Because there are so many clinical offerings, you should consult with the faculty and staff of the Clinical & Advocacy Programs Office as well as the Career Development & Public Service Office for advice and guidance on which programs will fit with your educational and career goals. Recognizing that acquiring professional skills and values in a real-world context is an essential component of legal education, BU Law guarantees every interested student at least one clinical opportunity during his or her second or third year of law school. All clinics have a class component to accompany the fieldwork.
Civil Litigation Program (Housing, Employment, Family & Disability Clinic)
In the Housing, Employment, Family & Disability Clinic, you can represent tenants in eviction defenses in housing court, claimants in unemployment compensation appeals, parties in divorces in probate court, and claimants in Social Security disability hearings.

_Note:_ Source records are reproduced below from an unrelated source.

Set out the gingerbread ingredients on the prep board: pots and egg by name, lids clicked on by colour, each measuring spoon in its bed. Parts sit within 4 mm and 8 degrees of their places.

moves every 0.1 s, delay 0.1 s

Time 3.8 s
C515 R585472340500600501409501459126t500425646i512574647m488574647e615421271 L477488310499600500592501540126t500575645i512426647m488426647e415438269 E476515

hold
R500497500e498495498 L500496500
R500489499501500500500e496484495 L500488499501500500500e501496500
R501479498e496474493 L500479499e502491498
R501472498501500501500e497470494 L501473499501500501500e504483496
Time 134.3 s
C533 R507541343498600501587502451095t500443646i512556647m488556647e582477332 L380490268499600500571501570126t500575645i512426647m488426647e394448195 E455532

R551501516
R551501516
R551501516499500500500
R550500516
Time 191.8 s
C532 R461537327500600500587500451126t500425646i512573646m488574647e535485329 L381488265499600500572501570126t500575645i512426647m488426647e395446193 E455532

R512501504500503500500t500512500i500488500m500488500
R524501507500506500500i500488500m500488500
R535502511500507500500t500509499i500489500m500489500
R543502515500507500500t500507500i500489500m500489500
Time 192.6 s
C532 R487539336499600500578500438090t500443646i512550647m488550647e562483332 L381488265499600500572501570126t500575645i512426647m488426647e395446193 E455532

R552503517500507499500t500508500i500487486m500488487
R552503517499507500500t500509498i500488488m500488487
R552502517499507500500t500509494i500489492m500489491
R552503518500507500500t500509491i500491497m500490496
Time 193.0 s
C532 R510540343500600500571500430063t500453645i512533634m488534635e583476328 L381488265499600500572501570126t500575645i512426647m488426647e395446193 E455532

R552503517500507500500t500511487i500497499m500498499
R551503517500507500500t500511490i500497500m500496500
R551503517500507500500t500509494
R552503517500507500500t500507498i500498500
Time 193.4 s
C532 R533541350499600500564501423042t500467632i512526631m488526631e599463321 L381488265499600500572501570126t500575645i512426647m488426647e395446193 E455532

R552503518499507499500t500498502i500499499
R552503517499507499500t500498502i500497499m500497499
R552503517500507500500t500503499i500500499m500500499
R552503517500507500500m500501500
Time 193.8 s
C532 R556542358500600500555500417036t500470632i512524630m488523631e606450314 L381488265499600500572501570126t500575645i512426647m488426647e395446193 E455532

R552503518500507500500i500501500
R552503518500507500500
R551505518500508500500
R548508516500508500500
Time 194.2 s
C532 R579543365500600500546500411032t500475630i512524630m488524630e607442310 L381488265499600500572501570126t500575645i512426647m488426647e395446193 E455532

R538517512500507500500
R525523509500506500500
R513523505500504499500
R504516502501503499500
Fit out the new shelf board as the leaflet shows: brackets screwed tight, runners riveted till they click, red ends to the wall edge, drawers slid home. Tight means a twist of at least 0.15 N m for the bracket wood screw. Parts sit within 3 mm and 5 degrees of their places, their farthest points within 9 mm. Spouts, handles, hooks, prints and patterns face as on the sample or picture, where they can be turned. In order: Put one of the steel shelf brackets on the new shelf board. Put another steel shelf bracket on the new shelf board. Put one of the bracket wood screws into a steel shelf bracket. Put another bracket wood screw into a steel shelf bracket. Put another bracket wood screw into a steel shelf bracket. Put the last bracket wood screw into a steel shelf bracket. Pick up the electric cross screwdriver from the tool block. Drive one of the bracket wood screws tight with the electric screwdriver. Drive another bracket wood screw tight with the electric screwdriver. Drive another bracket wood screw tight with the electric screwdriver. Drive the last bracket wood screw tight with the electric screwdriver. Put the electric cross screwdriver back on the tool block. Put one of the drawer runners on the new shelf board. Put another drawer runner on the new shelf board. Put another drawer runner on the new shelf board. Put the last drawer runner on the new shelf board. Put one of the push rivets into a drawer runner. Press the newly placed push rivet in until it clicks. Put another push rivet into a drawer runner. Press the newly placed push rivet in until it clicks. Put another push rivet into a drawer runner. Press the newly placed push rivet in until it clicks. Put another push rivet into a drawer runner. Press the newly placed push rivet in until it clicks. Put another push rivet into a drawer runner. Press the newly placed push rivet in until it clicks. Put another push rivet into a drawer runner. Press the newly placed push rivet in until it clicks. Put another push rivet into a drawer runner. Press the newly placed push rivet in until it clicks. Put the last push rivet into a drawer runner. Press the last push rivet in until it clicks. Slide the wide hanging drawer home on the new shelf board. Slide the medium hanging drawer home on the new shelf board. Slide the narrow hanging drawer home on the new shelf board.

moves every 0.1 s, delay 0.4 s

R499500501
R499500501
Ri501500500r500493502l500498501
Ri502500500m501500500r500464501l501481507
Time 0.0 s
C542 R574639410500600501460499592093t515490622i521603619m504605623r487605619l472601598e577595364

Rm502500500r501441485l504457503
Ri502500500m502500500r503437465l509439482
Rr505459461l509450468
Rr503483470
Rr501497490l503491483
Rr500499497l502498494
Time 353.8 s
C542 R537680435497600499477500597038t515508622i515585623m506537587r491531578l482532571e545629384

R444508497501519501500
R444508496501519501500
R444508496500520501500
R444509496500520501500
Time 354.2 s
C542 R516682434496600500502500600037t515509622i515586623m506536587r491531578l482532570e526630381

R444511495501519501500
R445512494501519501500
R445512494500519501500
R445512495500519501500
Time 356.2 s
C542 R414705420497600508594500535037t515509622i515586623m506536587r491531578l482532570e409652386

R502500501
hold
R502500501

Civil Litigation Program (Employment Rights Clinic)
In the Employment Rights Clinic, you can represent clients in unemployment compensation cases. You may also handle wage and hour disputes, discrimination/sexual harassment cases, and Family Medical Leave Act cases.
Criminal Law Clinical Program
Full-Year Clinics as Prosecutor or Defender
In the Criminal Law Clinical Program, you will learn firsthand what it means to be a criminal law attorney. You can conduct investigations to formulate trial strategy, file pre-trial motions, participate in plea bargaining, try cases, and make sentencing arguments. Students follow their cases from beginning to end; in recent years some clinic students have even taken their cases to the Massachusetts Supreme Judicial Court.
Entrepreneurship, Intellectual Property & Cyberlaw Program (Entrepreneurship & IP Clinic)
In the Entrepreneurship & IP Clinic, you will assist MIT and BU student entrepreneurs starting new or growing existing businesses focused on innovative technologies, products, or services.
Entrepreneurship, Intellectual Property & Cyberlaw Program (Technology & Cyberlaw Clinic)
In the Technology & Cyberlaw Clinic, you will advise MIT and BU students on laws and regulations that may affect their innovation-related academic and extracurricular activities in areas that may include cyber crime, privacy issues, data security, and intellectual property.
Human Trafficking Clinic
One- or Two-Semester Program
The Human Trafficking Clinic offers a unique opportunity for students to work on legal cases of human trafficking, a widespread and serious human rights violation. Clinic students engage in a wide variety of legal activities, including direct representation of trafficking survivors, community education, and legal advocacy. Clinic students directly represent trafficking survivors in a variety of contexts including: applications for T-visas, and applications for victim compensation. Students also collaborate with a variety of stakeholders, including law enforcement, survivor-led organizations, government officials, and non-governmental organizations, to identify solutions to combat human trafficking.
Immigrants’ Rights Clinic
In the Immigrants’ Rights Clinic, you will likely represent a refugee fleeing human rights abuses in a full asylum trial before the Immigration Court. You will also represent a newly arrived unaccompanied child facing deportation in a juvenile-related hearing to find a stable and safe home in the United States.
International Human Rights Clinic
In the International Human Rights Clinic, you can work on human rights projects, file briefs and amicus briefs on international human rights law issues in US domestic courts, and participate in universal jurisdiction claims in the US and other courts.
Wrongful Convictions Clinic
In the Wrongful Convictions Clinic, you will screen applications from prisoners claiming innocence: scrutinize transcripts, forensic evidence, motions and appeals, and report to the New England Innocence Project.